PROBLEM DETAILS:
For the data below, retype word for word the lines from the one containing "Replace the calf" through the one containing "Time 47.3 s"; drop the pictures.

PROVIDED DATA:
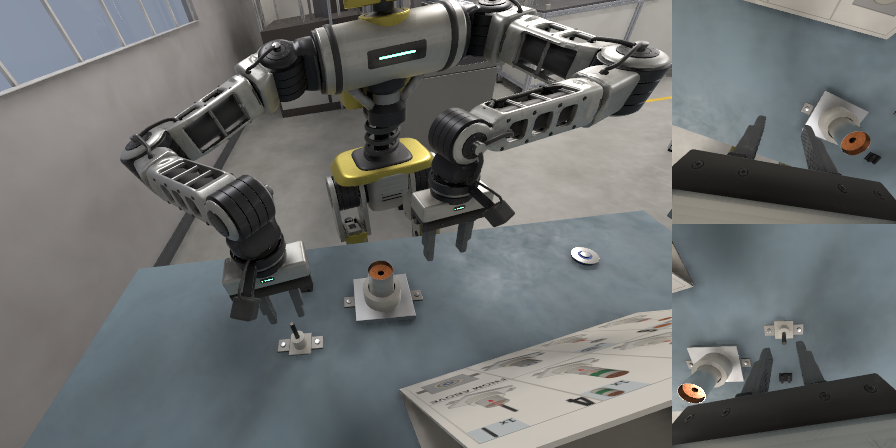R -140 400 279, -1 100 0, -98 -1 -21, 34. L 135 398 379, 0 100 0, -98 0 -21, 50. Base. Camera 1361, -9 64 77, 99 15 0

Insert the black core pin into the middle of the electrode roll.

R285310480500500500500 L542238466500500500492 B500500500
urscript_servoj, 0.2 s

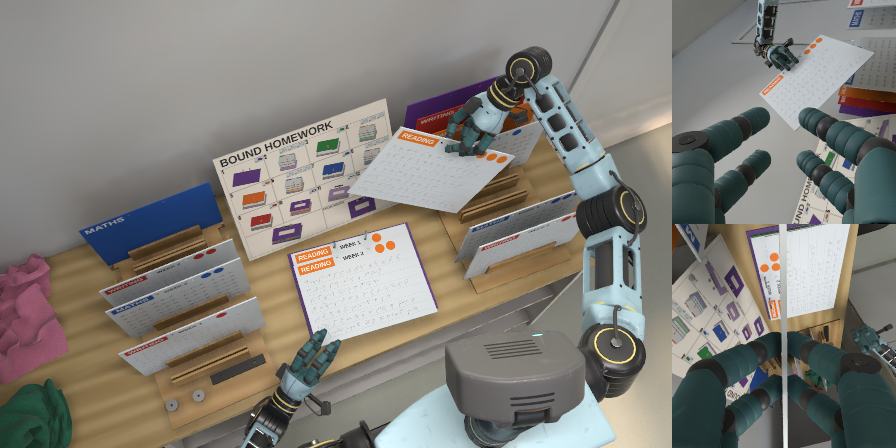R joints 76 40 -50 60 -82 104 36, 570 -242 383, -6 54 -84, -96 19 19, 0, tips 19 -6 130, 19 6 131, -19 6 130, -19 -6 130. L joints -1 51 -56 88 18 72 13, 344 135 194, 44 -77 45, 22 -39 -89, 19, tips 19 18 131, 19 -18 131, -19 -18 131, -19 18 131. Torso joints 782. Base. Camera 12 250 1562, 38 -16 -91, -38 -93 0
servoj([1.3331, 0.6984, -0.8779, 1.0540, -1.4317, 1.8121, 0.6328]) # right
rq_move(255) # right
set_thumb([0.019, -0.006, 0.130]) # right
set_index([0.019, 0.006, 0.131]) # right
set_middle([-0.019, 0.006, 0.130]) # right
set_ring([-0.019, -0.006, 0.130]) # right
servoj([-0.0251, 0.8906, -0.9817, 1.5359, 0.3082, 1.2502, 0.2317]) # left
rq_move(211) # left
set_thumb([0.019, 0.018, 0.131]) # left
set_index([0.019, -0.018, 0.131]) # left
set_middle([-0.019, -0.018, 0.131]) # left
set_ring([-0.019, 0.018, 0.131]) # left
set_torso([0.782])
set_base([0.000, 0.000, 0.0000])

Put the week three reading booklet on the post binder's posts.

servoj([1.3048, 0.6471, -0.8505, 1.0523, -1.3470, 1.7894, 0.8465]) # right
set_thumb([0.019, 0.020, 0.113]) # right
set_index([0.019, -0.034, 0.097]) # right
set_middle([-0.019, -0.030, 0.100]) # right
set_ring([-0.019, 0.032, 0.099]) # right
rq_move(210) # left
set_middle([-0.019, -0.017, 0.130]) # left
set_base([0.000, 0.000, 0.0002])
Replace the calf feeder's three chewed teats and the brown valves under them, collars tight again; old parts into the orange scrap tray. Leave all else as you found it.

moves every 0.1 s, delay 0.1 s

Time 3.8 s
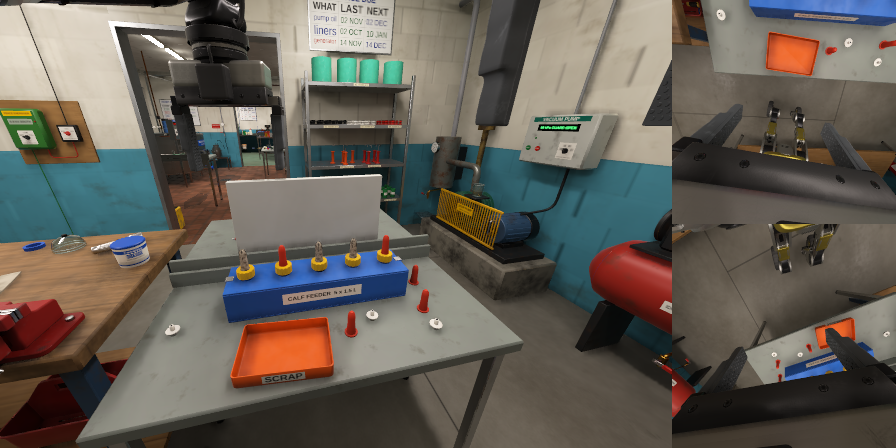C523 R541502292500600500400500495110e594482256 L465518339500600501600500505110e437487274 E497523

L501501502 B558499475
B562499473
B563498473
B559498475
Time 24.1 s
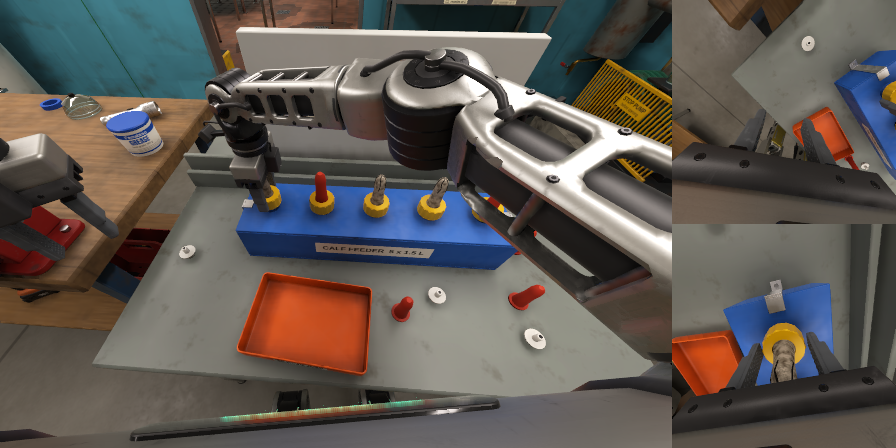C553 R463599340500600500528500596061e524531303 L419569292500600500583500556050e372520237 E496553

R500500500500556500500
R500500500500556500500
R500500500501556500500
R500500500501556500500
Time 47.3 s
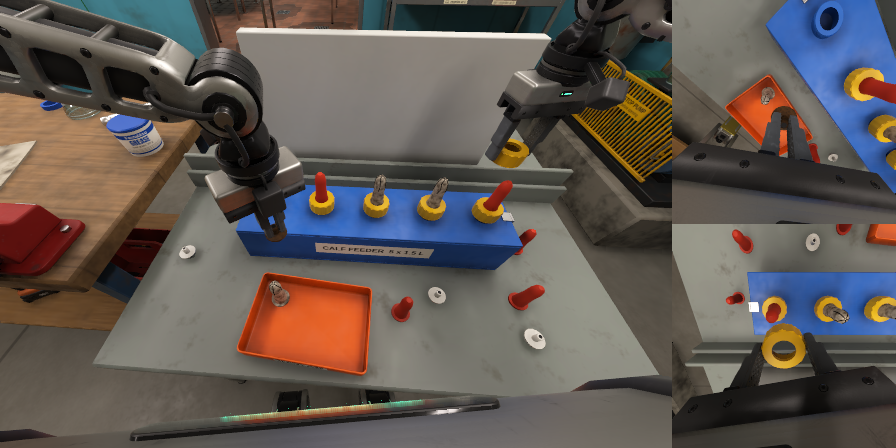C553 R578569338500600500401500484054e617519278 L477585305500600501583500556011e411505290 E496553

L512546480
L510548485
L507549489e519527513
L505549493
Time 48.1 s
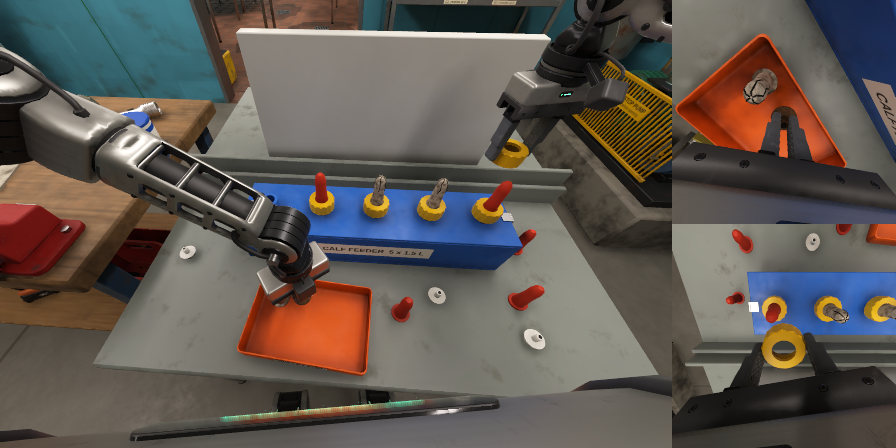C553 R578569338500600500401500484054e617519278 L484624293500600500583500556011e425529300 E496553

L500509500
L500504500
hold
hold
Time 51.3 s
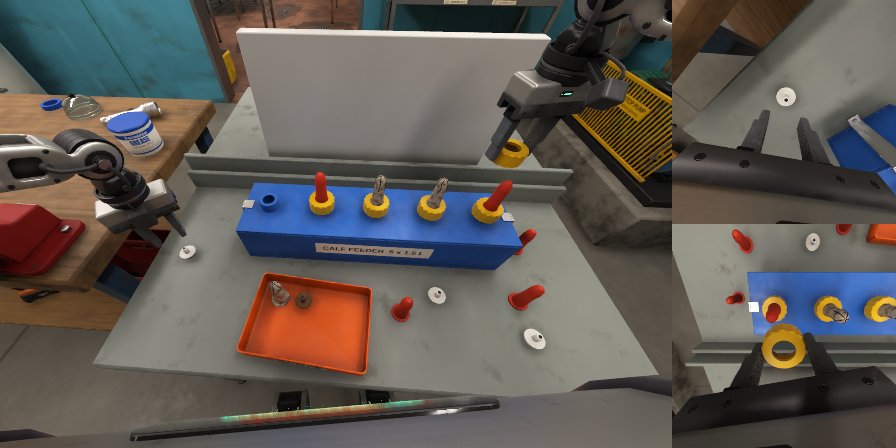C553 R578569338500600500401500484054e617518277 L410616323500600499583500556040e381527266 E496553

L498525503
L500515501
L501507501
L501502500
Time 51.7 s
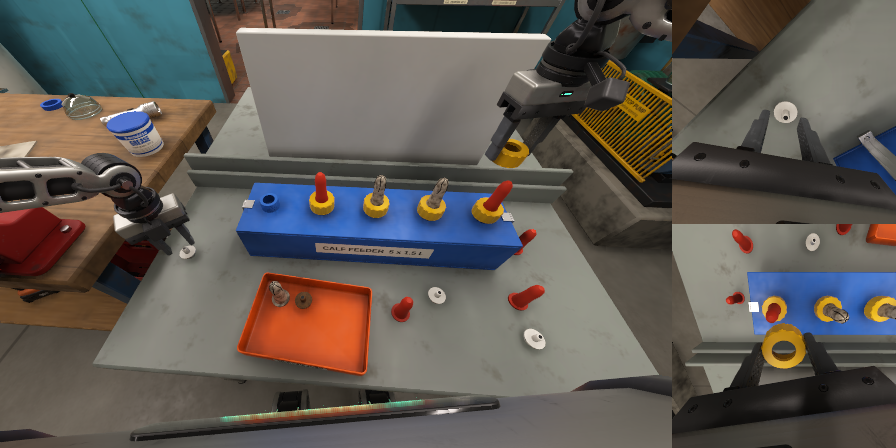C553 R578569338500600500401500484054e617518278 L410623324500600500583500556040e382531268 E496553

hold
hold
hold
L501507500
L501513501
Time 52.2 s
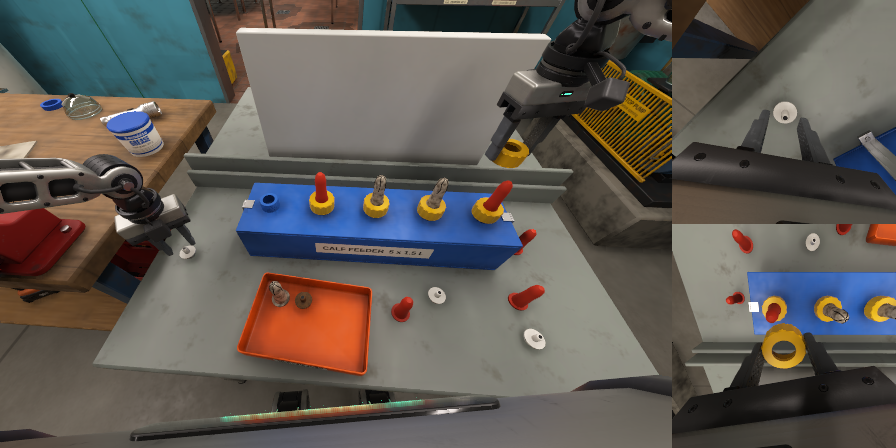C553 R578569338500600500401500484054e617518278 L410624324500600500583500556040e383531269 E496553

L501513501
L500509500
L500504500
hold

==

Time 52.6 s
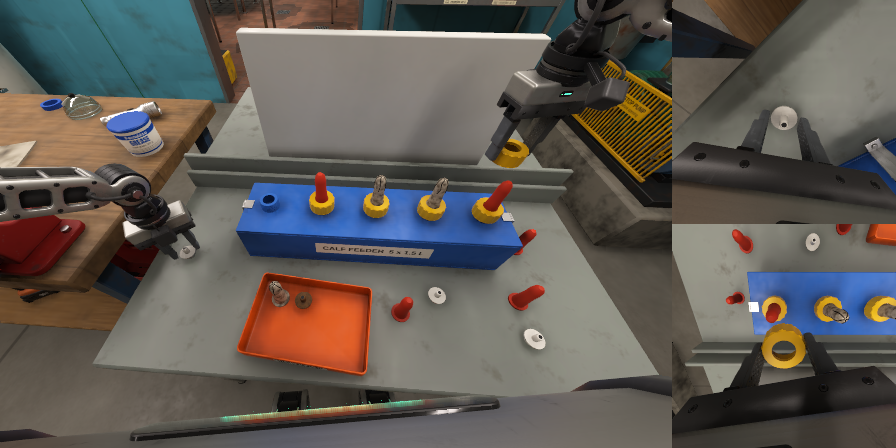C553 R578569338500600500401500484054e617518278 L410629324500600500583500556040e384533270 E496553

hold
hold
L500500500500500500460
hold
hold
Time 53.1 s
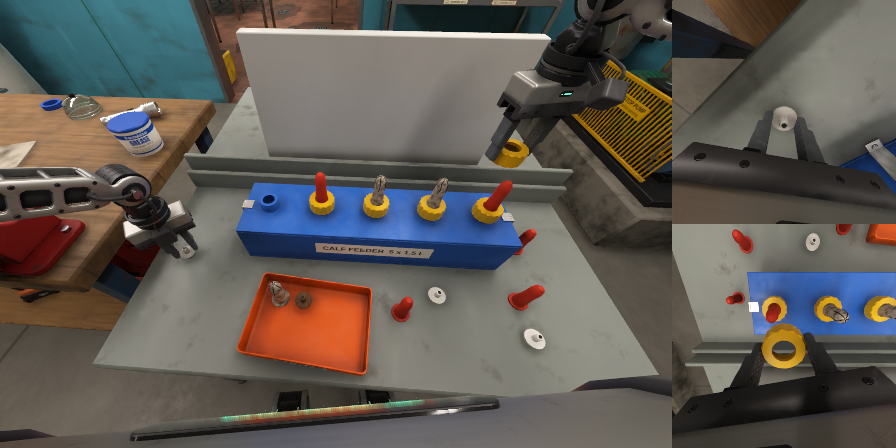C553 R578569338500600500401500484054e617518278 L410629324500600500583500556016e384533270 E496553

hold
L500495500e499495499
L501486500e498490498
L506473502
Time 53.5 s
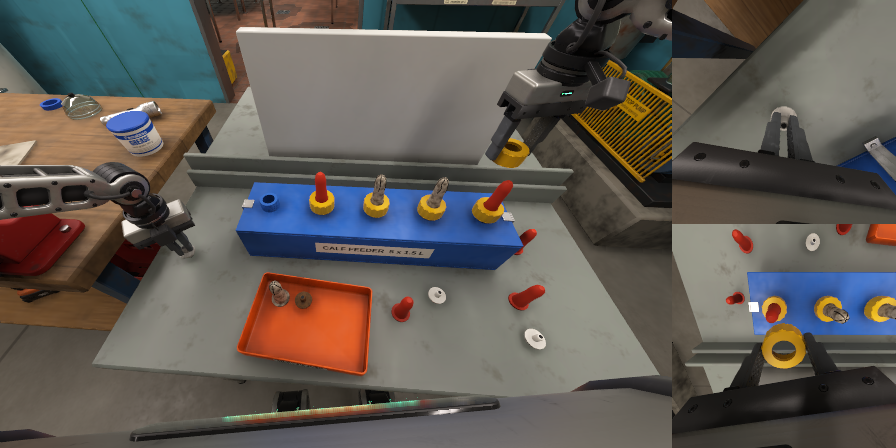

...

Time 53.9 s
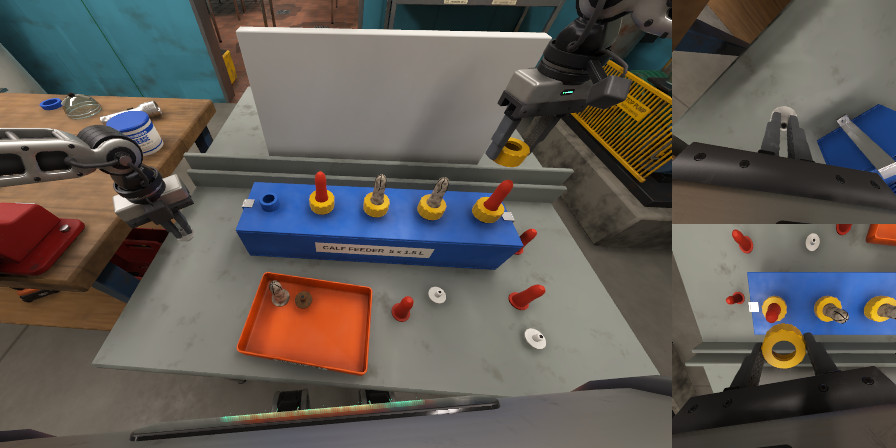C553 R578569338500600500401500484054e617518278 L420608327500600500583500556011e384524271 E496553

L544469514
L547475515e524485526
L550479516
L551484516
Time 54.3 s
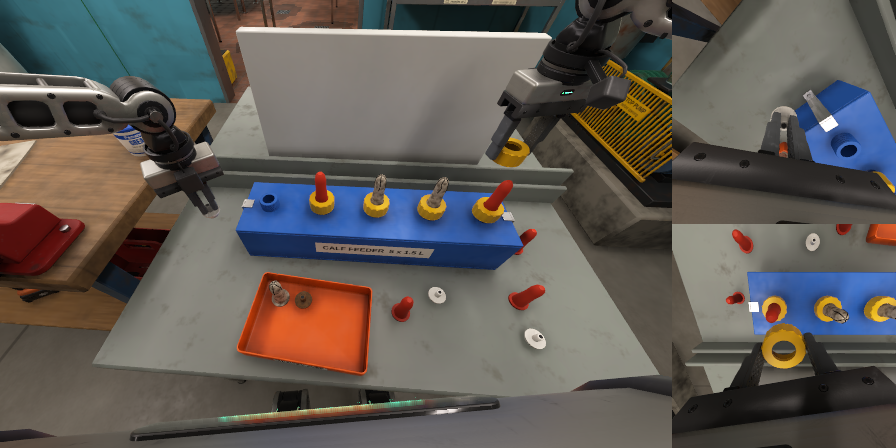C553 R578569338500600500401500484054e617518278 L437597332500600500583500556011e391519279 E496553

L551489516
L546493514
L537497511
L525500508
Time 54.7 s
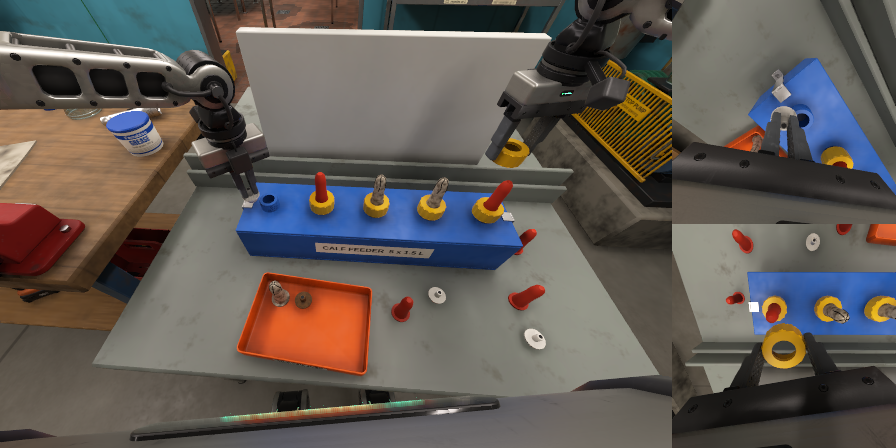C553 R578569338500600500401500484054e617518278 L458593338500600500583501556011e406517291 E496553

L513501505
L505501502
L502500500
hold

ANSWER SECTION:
Replace the calf feeder's three chewed teats and the brown valves under them, collars tight again; old parts into the orange scrap tray. Leave all else as you found it.

moves every 0.1 s, delay 0.1 s

Time 3.8 s
C523 R541502292500600500400500495110e594482256 L465518339500600501600500505110e437487274 E497523

L501501502 B558499475
B562499473
B563498473
B559498475
Time 24.1 s
C553 R463599340500600500528500596061e524531303 L419569292500600500583500556050e372520237 E496553

R500500500500556500500
R500500500500556500500
R500500500501556500500
R500500500501556500500
Time 47.3 s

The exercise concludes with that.